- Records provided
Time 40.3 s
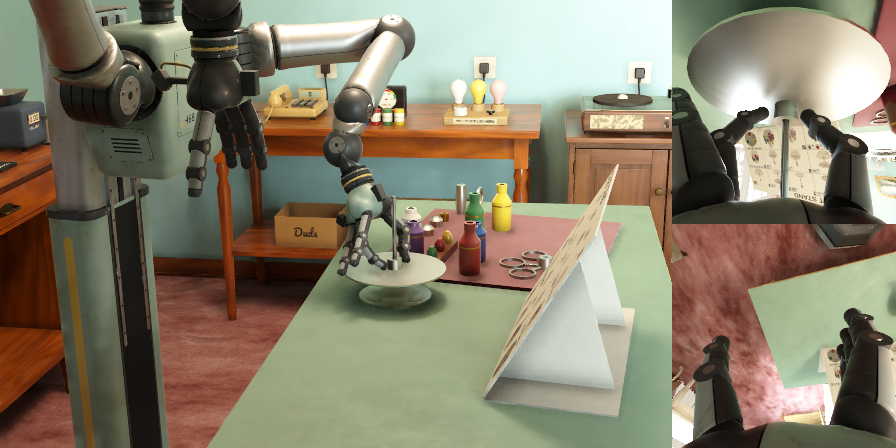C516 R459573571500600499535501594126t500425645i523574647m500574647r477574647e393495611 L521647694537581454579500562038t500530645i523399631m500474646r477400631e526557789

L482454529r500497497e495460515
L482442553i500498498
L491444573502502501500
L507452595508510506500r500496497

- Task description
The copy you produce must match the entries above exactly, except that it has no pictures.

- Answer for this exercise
Time 40.3 s
C516 R459573571500600499535501594126t500425645i523574647m500574647r477574647e393495611 L521647694537581454579500562038t500530645i523399631m500474646r477400631e526557789

L482454529r500497497e495460515
L482442553i500498498
L491444573502502501500
L507452595508510506500r500496497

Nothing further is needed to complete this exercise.